I was sitting awkwardly in a couch when Tobirama's mother came holding a tray of tea.
"Here you go. We will have dinner in a minute. But until then, please have some tea."
"Oh, I don't want to disturb you", I said.
"Nonsense. I always cook for an army. My husband, Tobirama's father, used to eat like one. I haven't gotten used to cooking less since he passed three years ago."
"My condolences", I said.
"No need, dear boy", she said with a smile. "How did you know our Tobirama?"
"I was his..." I almost choked on my tea. "Umm, friend. I didn't know he was the enemy, but he knew I was. He had a big heart."
"How was he?"
The teenage boy was leaning forwards, his eyes glittering eagerly. I swallowed back tears. God... I'm mourning you all over again, am I not?
"Brave", I said. "An amazing pilot. Handsome." I blushed. "Considerate. Put everyone else before himself."

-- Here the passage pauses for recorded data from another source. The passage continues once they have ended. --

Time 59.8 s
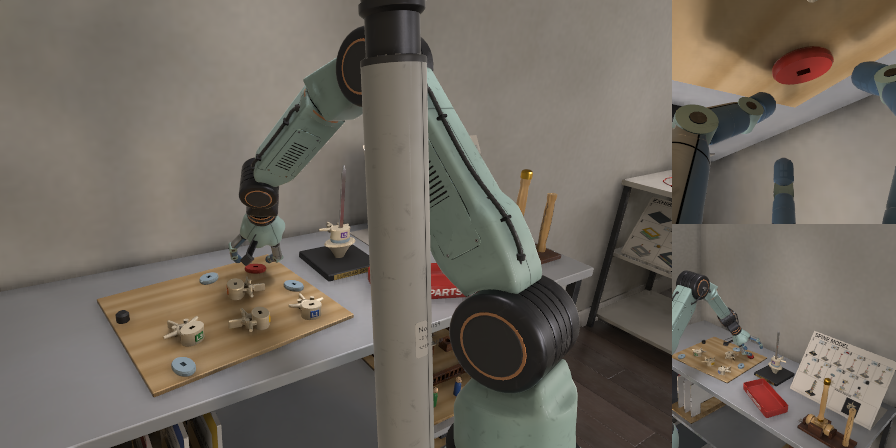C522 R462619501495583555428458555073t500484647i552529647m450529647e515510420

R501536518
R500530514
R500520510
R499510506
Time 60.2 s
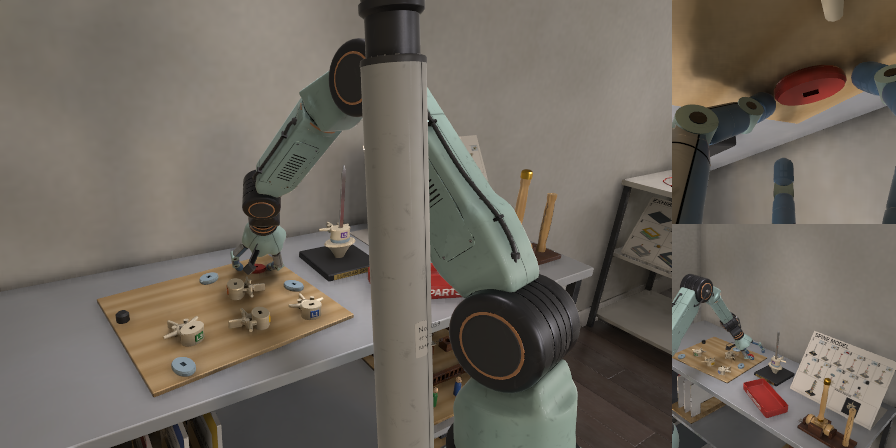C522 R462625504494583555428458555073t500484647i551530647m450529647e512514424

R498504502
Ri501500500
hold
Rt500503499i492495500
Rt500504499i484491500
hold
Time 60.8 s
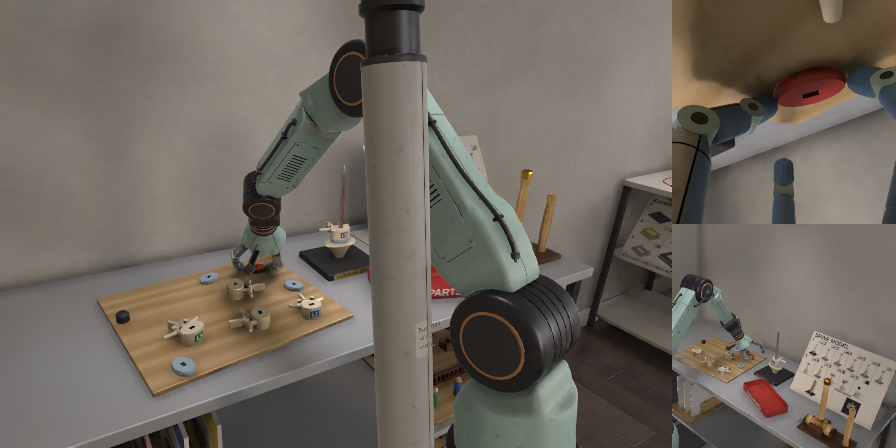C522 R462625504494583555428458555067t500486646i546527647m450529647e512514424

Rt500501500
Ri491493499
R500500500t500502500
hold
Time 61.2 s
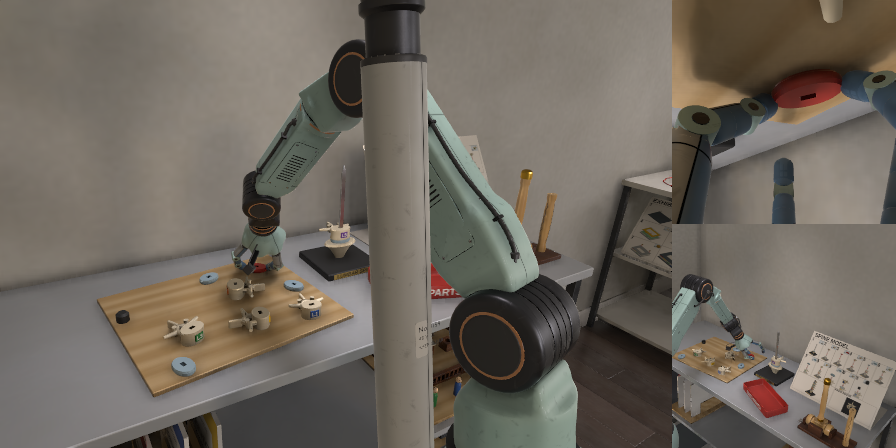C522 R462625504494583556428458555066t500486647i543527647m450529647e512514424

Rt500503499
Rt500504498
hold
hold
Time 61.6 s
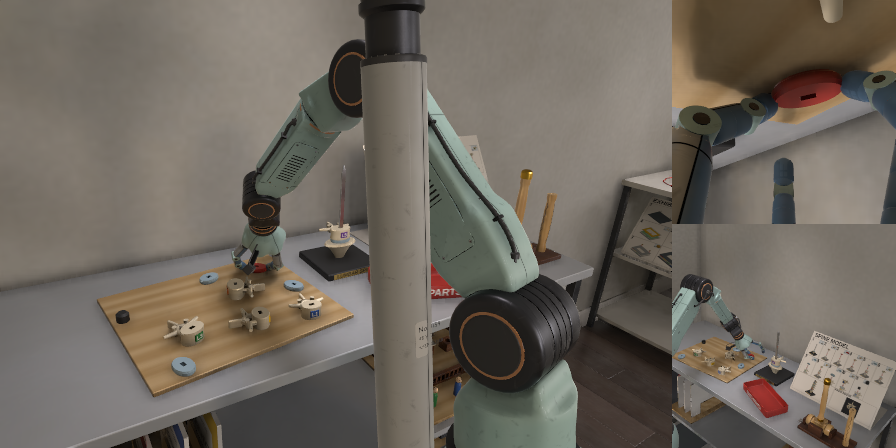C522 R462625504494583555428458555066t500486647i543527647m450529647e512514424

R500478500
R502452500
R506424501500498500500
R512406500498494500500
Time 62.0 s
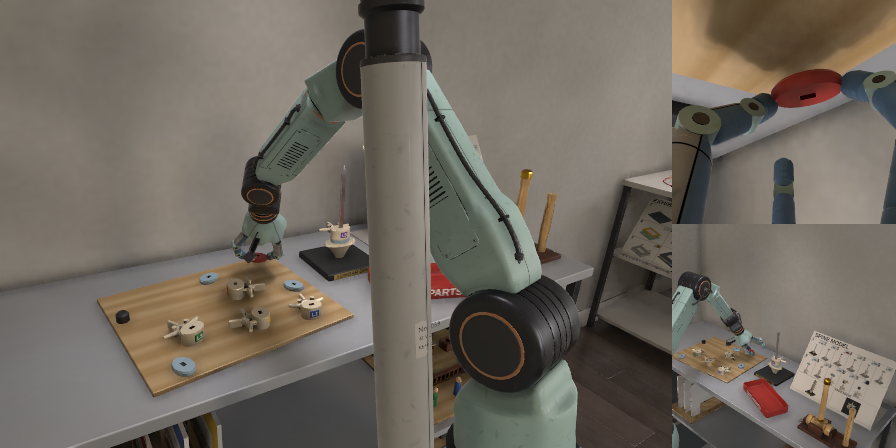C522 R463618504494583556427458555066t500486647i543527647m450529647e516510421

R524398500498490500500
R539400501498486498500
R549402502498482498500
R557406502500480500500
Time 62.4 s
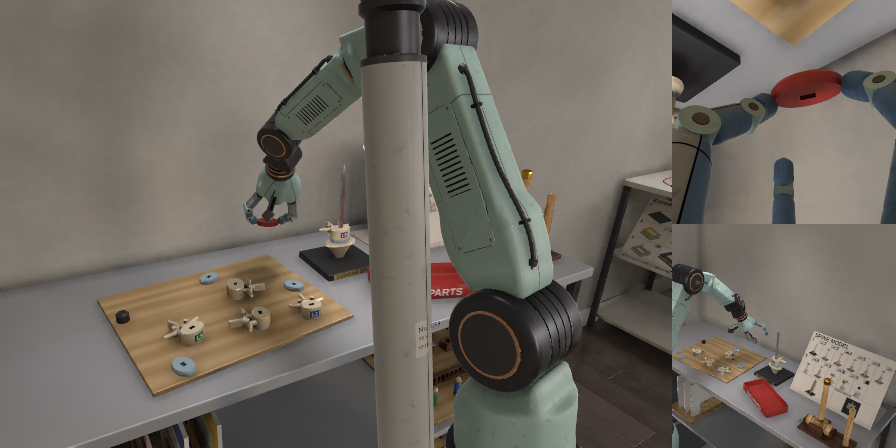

"They say he died because his plane broke and he flew into another plane", the boy said. "Is that true?"
"That is true", I said. Why he had gotten into a plane when he was done with war was beyond me, but I had accepted the fact that I would never know.
We chatted a bit about Tobirama and had dinner; potato and leek soup with bread fresh from the oven. When it was time to leave, I suddenly remembered the alibi I'd used to come here.
"I have something for you!" I said to the boy and held up a paper bag I'd had with me. It was mint green with dark green text; the only one left from my toy shop.
The boy took it and plucked up the black elephant. It's metallic rainbow embroideries shimmered beautifully in the light.
"This..."
"Is not suitable for your age, I know", I said with a smile. "But your father bought a white one for you in my shop who you were little. I found a black one and kept it for you. It's time you have it."
Two minutes later, I was standing in the doorway.
"Can't you stay over Christmas?" the boy asked.
"Please", Tobirama's grandmother said. "It would be our pleasure."
I smiled.
"I ned to go back to the tropics where I live."
The boy turned and left, leaving me alone with Tobirama's mother.
"Are you..?" She took my hand. "Did you find someone else?"
I swallowed. Someone else... She knew. She knew about me and Tobirama. And she accepted it.
"Yes", I said, and smiled a little. "Yes, I did."
And so I left this little corner of the world, the little corner that had confirmed Tobirama's death, that was warm and welcoming but where I didn't quite belong. I walked down the street the way I had come, alone, in the darkness that had swallowed the world since I had found out that my lover from the war was well and truly dead.
It would be so easy. I smiled, my throat shaking as tears fell down my face and froze. It would be so easy. To just lay down and let dread consume me. But I haven't done that yet. And I won't do that now.
I went back to the airport to catch my plane back to my corner in the world, the tropics, where I lived mine and Tobirama's dream out for the remainder of my days.